El color con que se siente, ¡ay!
Se habla mucho de los sabores perdidos, tan castizos, en invisibles campos de batalla. Se habla menos, empero, sobre todo si hablamos de pintura, de la disminución de la importancia de los colores entre lo luminoso y lo compositivo, si así se habla. Reconquistada la claridad, hay cierto pitorreo sobre aquellas épocas, cuando aún no había conceptos ni texturas, que reivindicaron el matiz por la mancha. Se habla hoy mucho más de la luz, circunstancia que engloba y colorea "la difícil sencillez", "la economía de medios", "el regreso al sentido" y "la humildad del artista auténtico" (¡sepulcro blanqueado!); amén de deleitosos acertijos parafilosóficos y trepadores en torno al casi nada del ser sin yo, tan bien disimulado, que abarca lo oriental, lo teutón y la escritura de Balmes. ¡Luz e informáticos!
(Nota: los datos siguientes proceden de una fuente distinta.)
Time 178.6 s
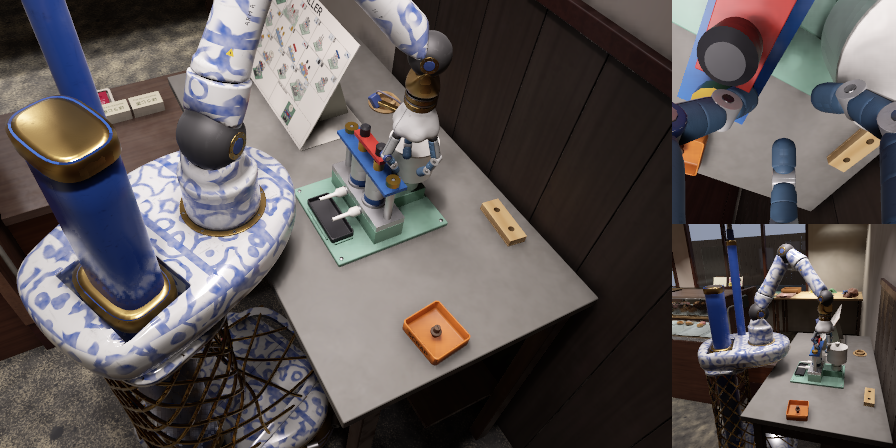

Nuevo color local, mientras que por el norte algunos quieren sacamos los colores nacionales.Es decir, por hablar de algo, que, bajo el predominio de la luz, el colorido se ha pasado de las artes a la vida. Por si acaso, ésta suele tenerlo a raya. Y la vida le da, porque aquí todo pasa del verde al colorado en cuanto te lo dejas decir. Y le decía un poeta de Madrid a otro de León, en París, hace muy pocos años: "¡Qué cielo tan perlado!" Para tener que resignarse con otra idea: "En España decimos panzaburra". Conviene repetirlo, como infiel contraseña, una y mil veces, y hasta mil y una: "En España decimos panzaburra".
¿Por dónde íbamos? Iba yo por aquí cuando me acuerdo de que el otro ya iba por la nieve. El otro es T.E. Lawrence. Y la nieve figura en el libro llamado Los siete pilares de la sabiduría, recién, publicado por Huerga & Fierro Editores. Iba el otro, como decíamos, con su camella (Wodheiha) por la nieve helada cuando se cayeron rodando a un ventisquero de una yarda de profundidad. A la camella, claro, le dio el pasmo y empezó a dar señales de que ella prefería largarse al otro mundo. Entonces Lawrence, todo un sir, superdispuesto a salvarla, se pone a excavar con las manos y con los pies un sendero. Al golpear la dura costra de nieve, el buen amigo de la camella se hacía cortes tremendos en las muñecas y en los tobillos, con lo que allí empezó a sangrar por los codos. Como en aquel instante importaba lo suyo el color, hasta parece que valió la pena sufrir para alcanzar esta jugosa visión: "El camino quedó bordeado 'por cristales de color rosa que parecían pulpa de sandía pálida, muy pálida".
Insertos en la vida corriente, liberados del arte, los colores sitúan sus servicios en la decoración ("el dormitorio me lo pintas siena"), en la moda ("seguirán llevándose los tonos pasteles, con transparencias a lo Juan Ramón"), en la política (a mí tú no me sacas los colores") en lo jurídico ("la Justicia no tiene color") y en la psicología expansiva ("¡Se le ha quedado un color de cara que a mí no me da buena espina!"). Aunque quedan reductos, unos van y otros vienen, aferrados de dicho y hecho a la precisión radical; recuerdo el caso de uno de Los Chunguitos, al preguntarle por su color preferido. Así me respondió: "Amarillo pollito". Eso es apuntar con las tripas y no con la sonrisa cabezona de esos frígidos que hablan de cosas como "cerebro gris" (¿perlado!), título subastable para cualquier facción surrealista.
Todo, por seguir diciendo algo, se ha ido tiñendo de lividez, entre ecologista y mosqueada, tipo Semana Santa, con su gramática parda de no montar el número cuando se desparrama, en camisa ajena, cualquier mancha. "Venga, tío, que no tiene importancia. Yo te la llevo al tinte". Y en ese trajín andamos; con la nieve en Gredos, de acuerdo, y la pista dura, pero sin la camella al lado. Eso sí, todo dios preocupado de qué color traerá el pelo y los ojos la criatura que acabe dando a luz Isabel Sartorius. Tenía, y que ella me comprenda como yo a ella, que salirle mulata. A real expectación, real maravilla. (Y, colorín colorado, este cuento se ha acabado. Pero, ¡ay!, le faltará color).